Overall Satisfaction with Cisco Catalyst Switches
Our organization supports almost 16,000 students and over 1200 staff members across 12 campuses. As is typical for most public education providers, we have a limited budget for infrastructure. Catalyst switching, especially the 2960-X, allows us to easily manage stacks of switches in each closet for high port density, with the capability to run 10Gbps (or higher with port channels) backbone connections.
- Single management IP per stack, one logical switch composed of several physical switches.

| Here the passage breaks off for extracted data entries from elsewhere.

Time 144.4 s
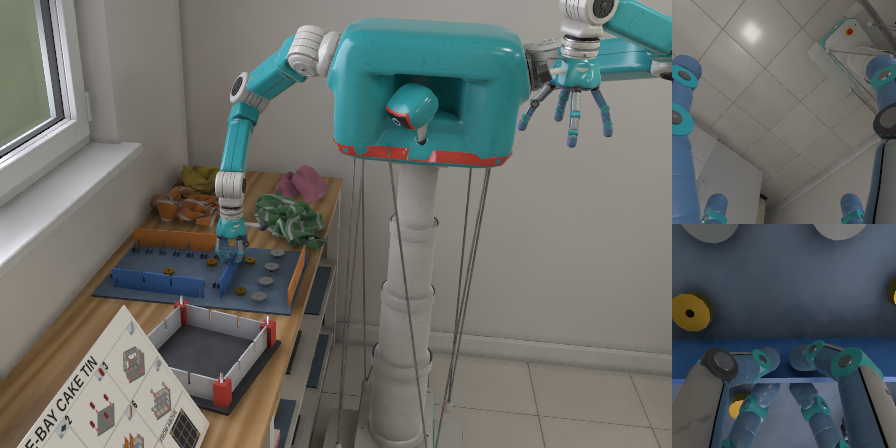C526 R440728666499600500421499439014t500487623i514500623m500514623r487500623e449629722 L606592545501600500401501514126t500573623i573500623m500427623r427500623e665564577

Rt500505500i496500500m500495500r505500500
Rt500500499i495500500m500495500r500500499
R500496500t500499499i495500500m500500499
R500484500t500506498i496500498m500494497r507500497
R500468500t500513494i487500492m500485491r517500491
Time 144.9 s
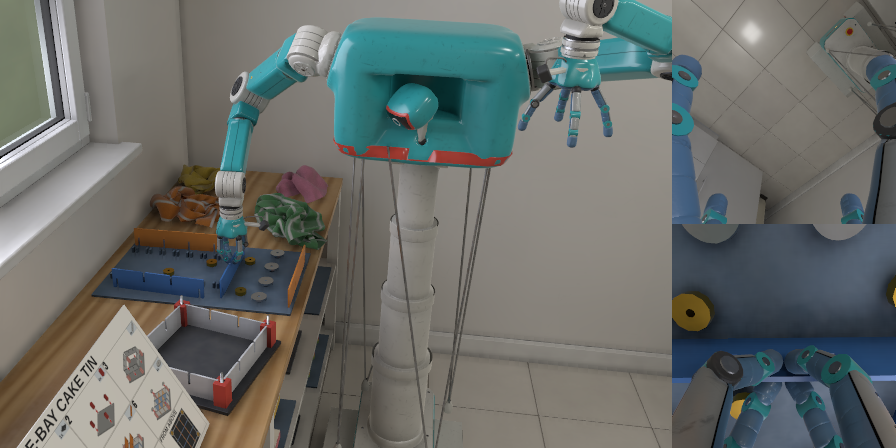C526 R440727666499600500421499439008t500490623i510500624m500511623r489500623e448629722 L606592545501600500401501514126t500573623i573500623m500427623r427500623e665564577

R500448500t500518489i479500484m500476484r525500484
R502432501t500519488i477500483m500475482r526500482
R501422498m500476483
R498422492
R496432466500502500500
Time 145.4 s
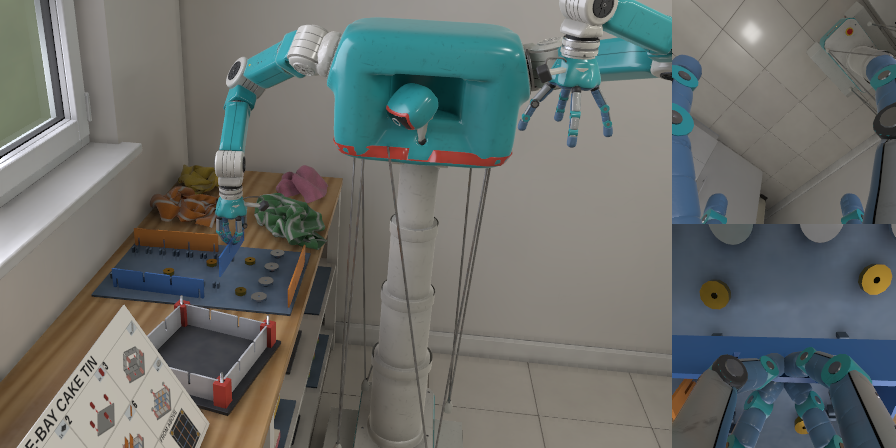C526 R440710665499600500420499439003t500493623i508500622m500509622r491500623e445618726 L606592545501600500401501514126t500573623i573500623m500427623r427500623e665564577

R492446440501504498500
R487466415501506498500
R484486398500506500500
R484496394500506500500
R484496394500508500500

- 10Gbps to the edge switches
- Reliable - very few service interruptions due to switch failure.
- SMARTnet can be expensive for continued support
- Earlier version of code had a bug that impacted our environment
- No real netflow capability
- No SDN capability
- Fewer outages related to switching than our previous setup
- Lower administration/management costs for switch management
- Reduced power consumption - PoE has been more efficient than power adapters for all our phones.
We did not do a live comparison, but I did research both. Catalyst switching made the most sense in our environment for several reasons.
Catalyst throughput was higher, I trust Cisco Support and TAC having used them previously, and our administrators have all been trained on Cisco hardware and software.
Catalyst throughput was higher, I trust Cisco Support and TAC having used them previously, and our administrators have all been trained on Cisco hardware and software.